While the CAS can be used to scale out EC2 nodes, it comes with several significant limitations:

  • it relies on static AWS ASG, which means the instance types are predefined and selected from a limited pool. This approach can lead to inefficiencies if workloads change significantly, as nodes may be oversized (inefficient AWS costs management) or undersized for the current pod requirements (decreasing application availability).
  • it is not aware of Persistent Volume Claims (PVCs) and their corresponding Elastic Block Store (EBS) volumes, which can result in pod failures during startup. This occurs when the EC2 node, provisioned by CAS, is located in a different Availability Zone (AZ) than the EBS volume attached to the pod, leading to PVC volume mismatches and failure to mount.
  • AWS ASG introduces some complexity, especially when managing multiple instance types, node pools, or capacity management. The different ASGs need to be configured and managed for different node types, leading to more complex management tasks.
  • AWS ASG, functioning as an intermediary between CAS and the EC2 APi, introduces delays in the EC2 instances provisioning process decreasing application availability.

Hopefully, the challenges above can be solved by implementing the alternative HPA – Karpenter.

Karpenter Overview

Karpenter is an open-source node lifecycle management project built for Kubernetes.

The fact that Karpenter has reached a stable release demonstrates its maturity and readiness for production use, making it a leading Kubernetes HPA autoscaler now days.

In contrast to CAS, which relies on AWS ASG for node provisioning, Karpenter directly interacts with the Amazon EC2 API to manage EC2 instances.
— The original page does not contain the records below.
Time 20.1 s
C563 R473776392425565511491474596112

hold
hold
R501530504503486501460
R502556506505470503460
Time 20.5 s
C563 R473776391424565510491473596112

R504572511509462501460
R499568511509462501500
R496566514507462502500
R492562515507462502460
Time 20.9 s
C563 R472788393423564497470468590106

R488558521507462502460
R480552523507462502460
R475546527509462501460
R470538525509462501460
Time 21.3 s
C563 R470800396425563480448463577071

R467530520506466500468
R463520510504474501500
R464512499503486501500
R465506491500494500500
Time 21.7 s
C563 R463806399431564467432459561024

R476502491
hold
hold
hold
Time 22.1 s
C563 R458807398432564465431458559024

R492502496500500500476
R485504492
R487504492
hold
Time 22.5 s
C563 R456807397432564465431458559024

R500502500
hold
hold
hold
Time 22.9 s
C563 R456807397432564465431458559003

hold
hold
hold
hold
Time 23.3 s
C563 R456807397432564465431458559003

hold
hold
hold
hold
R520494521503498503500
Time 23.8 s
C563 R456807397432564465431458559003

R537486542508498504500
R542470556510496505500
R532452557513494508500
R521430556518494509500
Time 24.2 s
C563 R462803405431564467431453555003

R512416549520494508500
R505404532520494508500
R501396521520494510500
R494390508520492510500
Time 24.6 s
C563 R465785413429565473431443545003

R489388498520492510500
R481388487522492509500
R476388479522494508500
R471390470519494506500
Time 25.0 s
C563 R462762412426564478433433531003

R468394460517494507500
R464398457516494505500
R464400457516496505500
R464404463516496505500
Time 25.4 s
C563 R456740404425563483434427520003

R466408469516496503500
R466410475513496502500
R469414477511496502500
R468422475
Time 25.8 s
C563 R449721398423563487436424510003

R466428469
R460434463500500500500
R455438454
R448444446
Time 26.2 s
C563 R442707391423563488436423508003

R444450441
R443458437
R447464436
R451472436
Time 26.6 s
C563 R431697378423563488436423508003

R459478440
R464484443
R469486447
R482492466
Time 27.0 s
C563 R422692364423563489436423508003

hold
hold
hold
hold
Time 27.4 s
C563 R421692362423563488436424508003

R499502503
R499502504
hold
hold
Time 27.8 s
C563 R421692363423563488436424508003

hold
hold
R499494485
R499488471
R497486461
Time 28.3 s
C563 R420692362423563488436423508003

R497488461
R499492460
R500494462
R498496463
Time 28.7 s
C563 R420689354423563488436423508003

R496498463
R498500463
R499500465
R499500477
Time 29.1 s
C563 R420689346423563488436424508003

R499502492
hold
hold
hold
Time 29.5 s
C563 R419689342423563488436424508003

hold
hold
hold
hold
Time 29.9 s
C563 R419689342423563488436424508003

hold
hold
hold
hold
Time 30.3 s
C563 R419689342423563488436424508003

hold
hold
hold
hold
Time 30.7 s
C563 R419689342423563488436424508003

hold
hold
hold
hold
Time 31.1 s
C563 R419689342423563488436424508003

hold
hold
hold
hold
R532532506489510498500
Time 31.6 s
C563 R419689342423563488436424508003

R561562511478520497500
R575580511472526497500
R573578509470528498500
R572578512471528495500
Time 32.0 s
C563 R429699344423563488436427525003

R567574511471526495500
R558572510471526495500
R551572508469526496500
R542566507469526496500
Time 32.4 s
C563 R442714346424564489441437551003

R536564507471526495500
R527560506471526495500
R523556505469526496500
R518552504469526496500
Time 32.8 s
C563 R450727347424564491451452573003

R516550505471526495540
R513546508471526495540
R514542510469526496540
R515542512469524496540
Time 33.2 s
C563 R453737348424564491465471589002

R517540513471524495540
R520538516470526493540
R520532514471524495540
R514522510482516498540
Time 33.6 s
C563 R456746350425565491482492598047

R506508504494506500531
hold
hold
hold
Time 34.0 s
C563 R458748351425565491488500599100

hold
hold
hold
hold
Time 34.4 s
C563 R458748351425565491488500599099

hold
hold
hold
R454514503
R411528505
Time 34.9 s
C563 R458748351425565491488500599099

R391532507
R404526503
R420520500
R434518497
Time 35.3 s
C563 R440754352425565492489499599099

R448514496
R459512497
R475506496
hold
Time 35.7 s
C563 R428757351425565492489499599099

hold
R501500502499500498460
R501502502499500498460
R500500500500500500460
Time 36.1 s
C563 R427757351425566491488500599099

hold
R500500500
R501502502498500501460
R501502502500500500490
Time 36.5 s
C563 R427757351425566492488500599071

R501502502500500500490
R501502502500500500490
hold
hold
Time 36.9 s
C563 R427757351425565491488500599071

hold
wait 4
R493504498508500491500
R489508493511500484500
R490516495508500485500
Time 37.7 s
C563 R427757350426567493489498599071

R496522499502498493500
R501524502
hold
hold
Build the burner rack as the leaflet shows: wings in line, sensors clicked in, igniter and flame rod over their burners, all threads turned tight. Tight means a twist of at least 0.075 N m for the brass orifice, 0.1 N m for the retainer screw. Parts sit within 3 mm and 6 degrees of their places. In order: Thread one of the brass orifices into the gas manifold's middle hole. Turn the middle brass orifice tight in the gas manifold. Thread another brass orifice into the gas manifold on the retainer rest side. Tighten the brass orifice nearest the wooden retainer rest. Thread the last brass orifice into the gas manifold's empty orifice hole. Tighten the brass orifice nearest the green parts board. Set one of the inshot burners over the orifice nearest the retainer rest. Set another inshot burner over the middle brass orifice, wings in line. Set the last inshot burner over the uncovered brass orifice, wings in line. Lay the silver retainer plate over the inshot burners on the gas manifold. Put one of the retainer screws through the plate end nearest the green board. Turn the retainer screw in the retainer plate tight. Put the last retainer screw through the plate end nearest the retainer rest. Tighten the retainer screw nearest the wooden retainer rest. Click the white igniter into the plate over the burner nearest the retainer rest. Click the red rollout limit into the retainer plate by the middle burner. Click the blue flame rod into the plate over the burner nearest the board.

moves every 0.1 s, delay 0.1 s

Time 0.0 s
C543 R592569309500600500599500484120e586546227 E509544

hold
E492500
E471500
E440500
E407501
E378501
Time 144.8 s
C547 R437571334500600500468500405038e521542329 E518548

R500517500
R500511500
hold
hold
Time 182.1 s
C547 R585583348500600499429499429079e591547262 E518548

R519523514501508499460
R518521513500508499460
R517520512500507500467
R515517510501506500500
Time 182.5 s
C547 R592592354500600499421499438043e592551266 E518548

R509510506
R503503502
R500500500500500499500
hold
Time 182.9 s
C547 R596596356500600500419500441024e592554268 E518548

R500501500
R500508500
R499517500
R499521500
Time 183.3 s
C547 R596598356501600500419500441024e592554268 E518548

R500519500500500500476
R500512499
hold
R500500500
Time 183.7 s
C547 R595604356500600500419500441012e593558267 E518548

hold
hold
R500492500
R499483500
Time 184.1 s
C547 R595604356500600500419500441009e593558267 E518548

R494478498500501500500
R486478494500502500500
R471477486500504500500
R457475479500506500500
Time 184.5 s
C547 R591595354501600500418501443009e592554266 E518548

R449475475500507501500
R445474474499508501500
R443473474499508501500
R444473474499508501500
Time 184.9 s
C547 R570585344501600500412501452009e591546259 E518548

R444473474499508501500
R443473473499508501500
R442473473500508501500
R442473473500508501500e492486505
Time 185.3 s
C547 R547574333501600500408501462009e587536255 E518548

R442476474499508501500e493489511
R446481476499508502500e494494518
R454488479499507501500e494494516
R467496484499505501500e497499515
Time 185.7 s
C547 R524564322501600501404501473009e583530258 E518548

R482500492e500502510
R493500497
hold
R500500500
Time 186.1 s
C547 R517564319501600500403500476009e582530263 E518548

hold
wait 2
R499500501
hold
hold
Lets take a look at the sequence of events resulting in provisioning of a new EC2 instance:

  1. A new pod is being created
  2. Kubernetes scheduler fails (due to lack of capacity) to schedule the new pod on a existed Kubernetes node
  3. The new pods is marked with “Unschedulable“ state
  4. Karpenter reads Kubernetes events, finds “Unschedulable“ pods, makes constraints calculations, resulting in making the API request to EC2 to provision EC2 instance
  5. A new EC2 instance is provisioned
  6. The new EC2 instance is joined to the AWS EKS as a new Kubernetes node
  7. Kubernetes scheduler succeeds in scheduling the new pod on the new Kubernetes node
  8. The new pod is starting on the new Kubernetes node

Concepts

In the following section, we will explore Karpenter’s key objects and delve into its core concepts

The Karpenter manages Kubernetes workloads by:

  • Watching for pods that the Kubernetes scheduler has marked as unschedulable
    • by observing events within the Kubernetes cluster
    • Karpenter only attempts to schedule pods that have a status condition Unschedulable=True, which the kube scheduler sets when it fails to schedule the pod to existing capacity.
  • Evaluating scheduling constraints coming from:
    • pods:
      • resource requests, nodeselectors, affinities, tolerations, topology spread constraints, podDisruptionBudget, persistent volume topology, etc
    • NodeClass:
      • AWS VPC subnets, AWS Security groups (AWS SG), AWS EC2 instance AMI family, etc
    • NodePools:
      • node labels, node taints, instance-category, instance-family, AZ, CPU architecture, purchase option, etc
  • Provisioning nodes that meet the requirements of the pods
    • directly requesting AWS EC2 API by sending commands to the underlying cloud provider.
  • Disrupting the nodes when the nodes are no longer needed

NodeClasses

As mentioned above, Karpenter interacts with AWS EC2 API to provision EC2 instances. To specify how Karpenter should provision and manage nodes, including details such as instance types, AMIs, networking and storage configurations, and kubelet features, we create and configure NodeClasses.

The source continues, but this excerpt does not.